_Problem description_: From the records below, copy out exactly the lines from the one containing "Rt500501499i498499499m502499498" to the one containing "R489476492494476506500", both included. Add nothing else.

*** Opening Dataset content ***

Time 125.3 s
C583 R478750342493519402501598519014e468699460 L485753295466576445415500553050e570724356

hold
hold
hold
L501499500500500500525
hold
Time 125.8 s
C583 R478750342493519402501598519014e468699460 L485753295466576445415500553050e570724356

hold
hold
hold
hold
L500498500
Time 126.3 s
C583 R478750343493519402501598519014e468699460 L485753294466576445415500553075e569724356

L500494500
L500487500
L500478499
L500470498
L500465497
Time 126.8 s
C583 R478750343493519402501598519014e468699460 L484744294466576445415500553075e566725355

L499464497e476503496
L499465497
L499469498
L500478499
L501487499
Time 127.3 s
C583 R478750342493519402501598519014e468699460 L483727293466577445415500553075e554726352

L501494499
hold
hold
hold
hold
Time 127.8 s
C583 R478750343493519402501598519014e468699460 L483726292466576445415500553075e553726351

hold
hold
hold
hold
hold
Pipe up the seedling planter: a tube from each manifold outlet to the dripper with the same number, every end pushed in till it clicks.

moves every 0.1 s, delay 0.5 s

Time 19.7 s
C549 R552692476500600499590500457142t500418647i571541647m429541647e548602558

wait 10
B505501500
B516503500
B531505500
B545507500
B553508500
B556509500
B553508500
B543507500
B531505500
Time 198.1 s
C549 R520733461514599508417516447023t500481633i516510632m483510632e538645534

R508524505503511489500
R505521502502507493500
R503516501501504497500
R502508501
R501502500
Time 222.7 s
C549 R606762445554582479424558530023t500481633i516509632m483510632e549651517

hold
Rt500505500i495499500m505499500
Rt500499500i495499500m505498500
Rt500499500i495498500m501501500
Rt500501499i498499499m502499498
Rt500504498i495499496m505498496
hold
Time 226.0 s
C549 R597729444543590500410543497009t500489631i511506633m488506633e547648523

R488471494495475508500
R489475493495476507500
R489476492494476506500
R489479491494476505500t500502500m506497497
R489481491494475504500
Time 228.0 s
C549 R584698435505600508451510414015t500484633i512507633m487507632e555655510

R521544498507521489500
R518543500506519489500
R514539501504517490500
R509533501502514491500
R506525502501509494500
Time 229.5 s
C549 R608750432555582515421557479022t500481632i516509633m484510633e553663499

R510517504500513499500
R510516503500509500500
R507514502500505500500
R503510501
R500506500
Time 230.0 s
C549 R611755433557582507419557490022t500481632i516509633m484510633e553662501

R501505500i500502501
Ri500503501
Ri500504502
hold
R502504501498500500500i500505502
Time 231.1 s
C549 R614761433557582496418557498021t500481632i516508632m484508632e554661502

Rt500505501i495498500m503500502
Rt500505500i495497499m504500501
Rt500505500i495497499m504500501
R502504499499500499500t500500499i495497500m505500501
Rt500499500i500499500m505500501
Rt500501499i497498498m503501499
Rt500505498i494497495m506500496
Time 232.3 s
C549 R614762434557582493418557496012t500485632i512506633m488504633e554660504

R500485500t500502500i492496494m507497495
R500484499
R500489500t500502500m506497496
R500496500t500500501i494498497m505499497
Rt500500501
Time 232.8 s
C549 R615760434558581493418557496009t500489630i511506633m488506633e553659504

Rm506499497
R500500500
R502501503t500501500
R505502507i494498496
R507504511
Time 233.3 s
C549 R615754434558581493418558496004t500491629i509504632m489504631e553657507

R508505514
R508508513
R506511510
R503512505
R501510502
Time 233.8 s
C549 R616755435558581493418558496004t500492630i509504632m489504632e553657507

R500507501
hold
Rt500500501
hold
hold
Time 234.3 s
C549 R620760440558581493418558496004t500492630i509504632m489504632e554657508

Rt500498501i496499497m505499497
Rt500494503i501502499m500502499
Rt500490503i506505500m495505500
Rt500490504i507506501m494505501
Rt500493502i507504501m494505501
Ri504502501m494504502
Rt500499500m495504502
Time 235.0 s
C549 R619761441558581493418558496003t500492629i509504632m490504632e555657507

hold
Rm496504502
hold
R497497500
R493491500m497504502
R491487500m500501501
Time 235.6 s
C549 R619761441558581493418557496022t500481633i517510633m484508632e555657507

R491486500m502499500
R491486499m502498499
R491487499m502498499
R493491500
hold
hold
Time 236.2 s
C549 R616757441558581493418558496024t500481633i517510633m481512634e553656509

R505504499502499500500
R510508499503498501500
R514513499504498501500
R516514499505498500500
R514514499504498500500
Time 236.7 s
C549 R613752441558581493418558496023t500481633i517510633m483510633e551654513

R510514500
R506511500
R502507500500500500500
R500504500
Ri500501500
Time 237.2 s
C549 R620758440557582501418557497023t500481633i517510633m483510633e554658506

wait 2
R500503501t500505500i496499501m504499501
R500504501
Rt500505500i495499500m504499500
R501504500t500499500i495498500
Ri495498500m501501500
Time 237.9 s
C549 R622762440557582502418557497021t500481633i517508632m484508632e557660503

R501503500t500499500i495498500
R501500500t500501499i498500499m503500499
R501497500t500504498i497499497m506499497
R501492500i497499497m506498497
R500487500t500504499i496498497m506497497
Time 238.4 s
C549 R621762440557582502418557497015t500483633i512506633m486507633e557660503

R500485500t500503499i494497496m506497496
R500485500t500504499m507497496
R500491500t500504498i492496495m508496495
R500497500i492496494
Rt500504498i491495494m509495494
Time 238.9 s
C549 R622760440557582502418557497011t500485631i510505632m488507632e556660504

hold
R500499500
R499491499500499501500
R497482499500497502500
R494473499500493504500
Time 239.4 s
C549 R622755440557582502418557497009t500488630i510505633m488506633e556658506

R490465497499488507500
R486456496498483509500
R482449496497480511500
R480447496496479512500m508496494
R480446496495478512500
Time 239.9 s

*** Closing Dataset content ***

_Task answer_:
Rt500501499i498499499m502499498
Rt500504498i495499496m505498496
hold
Time 226.0 s
C549 R597729444543590500410543497009t500489631i511506633m488506633e547648523

R488471494495475508500
R489475493495476507500
R489476492494476506500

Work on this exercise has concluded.